Stepwise Regression Analysis on PLA / Tencel Knitted Fabric Structure and Performance of Moisture Absorption and Quick Dry
Based on the analysis of the PLA/Tencel knitted fabric structure parameters, this paper, with the double screening stepwise regression analysis method, analyzes the influential PLA/ Tencel knitting fabric moisture absorption of quick dry, eliminates the insignificant factors and keep the distinctive factors. In terms of the quick dry effect of moisture absorption in different time, this thesis set up four optimal regression models.
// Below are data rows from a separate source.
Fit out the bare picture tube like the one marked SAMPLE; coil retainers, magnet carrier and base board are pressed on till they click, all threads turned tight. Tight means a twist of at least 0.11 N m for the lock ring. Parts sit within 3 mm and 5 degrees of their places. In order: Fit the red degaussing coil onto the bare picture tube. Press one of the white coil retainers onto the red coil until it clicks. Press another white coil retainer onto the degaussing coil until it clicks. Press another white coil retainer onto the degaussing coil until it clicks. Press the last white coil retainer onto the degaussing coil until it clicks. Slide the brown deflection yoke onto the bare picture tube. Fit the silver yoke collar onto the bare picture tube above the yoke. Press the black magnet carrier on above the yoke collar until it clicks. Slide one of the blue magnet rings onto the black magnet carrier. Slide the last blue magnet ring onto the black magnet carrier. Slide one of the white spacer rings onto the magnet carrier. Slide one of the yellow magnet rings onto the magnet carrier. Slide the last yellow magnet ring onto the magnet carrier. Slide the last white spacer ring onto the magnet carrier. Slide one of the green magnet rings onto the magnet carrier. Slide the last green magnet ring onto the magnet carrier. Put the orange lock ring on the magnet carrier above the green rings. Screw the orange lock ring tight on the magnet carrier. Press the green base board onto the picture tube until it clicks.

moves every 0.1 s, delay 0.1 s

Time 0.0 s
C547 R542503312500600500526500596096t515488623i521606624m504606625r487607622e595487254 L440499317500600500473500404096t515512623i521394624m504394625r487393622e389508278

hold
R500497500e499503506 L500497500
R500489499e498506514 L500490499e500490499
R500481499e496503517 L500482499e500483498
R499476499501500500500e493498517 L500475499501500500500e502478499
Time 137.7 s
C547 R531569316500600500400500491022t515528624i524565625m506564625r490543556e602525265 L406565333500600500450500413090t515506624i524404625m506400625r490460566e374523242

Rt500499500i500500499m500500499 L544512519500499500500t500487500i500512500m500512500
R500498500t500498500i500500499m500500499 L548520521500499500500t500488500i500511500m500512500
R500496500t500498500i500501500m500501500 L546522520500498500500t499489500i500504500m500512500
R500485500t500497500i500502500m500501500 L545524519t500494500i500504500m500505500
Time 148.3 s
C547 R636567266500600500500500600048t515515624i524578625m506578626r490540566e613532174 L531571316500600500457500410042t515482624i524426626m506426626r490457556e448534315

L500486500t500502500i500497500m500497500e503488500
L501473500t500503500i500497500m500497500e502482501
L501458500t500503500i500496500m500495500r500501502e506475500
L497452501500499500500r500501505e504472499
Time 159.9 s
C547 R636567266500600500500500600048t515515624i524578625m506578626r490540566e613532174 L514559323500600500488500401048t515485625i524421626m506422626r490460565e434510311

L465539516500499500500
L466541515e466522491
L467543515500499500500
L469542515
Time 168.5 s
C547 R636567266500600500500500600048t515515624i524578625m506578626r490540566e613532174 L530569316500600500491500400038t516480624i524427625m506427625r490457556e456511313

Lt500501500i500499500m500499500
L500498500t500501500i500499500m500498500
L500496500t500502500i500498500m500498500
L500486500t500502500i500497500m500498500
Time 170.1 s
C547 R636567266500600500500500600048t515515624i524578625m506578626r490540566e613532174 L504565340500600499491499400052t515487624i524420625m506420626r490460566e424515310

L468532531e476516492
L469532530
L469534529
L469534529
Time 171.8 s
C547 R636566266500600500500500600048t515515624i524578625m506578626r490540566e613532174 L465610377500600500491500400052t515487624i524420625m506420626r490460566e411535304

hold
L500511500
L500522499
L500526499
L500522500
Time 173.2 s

The analysis shows that the knitted fabric properties of moisture absorption and quick dry can be forecasted with the regression models, which use the correlation index of fabric specification structure parameter as input parameter: the wet transmission of PLA/tencel knitted fabric was corelated with the PLA content, weft density, warp density, yarn diameter, but the relationship with the fabric thickness is not obvious. The drying rate of 30 min and 60 min are related with the tencel content and weft density, the 30 min drying rate is bound up with the thickness of the fabric and the 60 min drying rate was related with square meters grams and linear modulus of stitch. Meanwhile, the correlation coefficient of predicting model after the adjustment is high and the maximum fitting error of predicted values and measured values of the maximum fitting error is small.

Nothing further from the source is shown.